One of the handouts everyone in the group has had is the well known "Experiencing scale" with its emphasis on the value of allowing real emotional experiencing to help therapeutic change.  I mentioned in the group that three powerful ways I recognise of deepening emotional involvement in interpersonal groups are what we have been doing these last two evenings (sharing very openly and honestly about strongly felt experiences in our past or current lives), and secondly risking exploring how we are relating with each other here in the group, and thirdly coming down into the here-and-now of feelings in our bodies - our hearts & guts.  The next group meeting (the fifth one) is a full day session.  I like to do this, to have a full day together.  It's not typically as rich as a residential weekend (which I've scheduled into some groups I've run), but it's easier to arrange and a good compromise solution in the attempt to make a bigger "pool" for us to swim in.
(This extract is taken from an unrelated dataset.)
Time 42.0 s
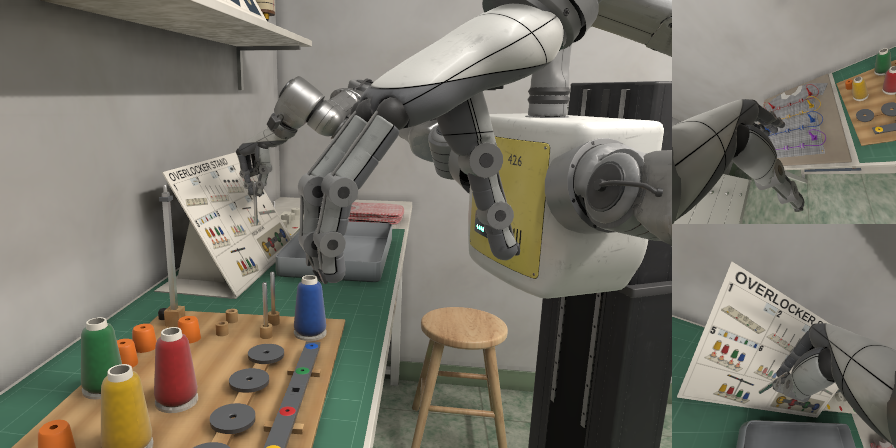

Like "real life", the group river is likely to flow deeply and shallowly, fast and slow, smoothly and turbulently.  "New weather always unfolding out of the same sky".  Part of becoming a competent group facilitator or group member is learning this, beginning to develop "faith in this process".  Faith - and also the courage and knowledge to help the deepening and connecting processes.  Who knows what will happen in the next meeting?  Nobody.  Can we navigate the river to make it more likely that we benefit?  Certainly!

I'll write soon about the next - full day - session.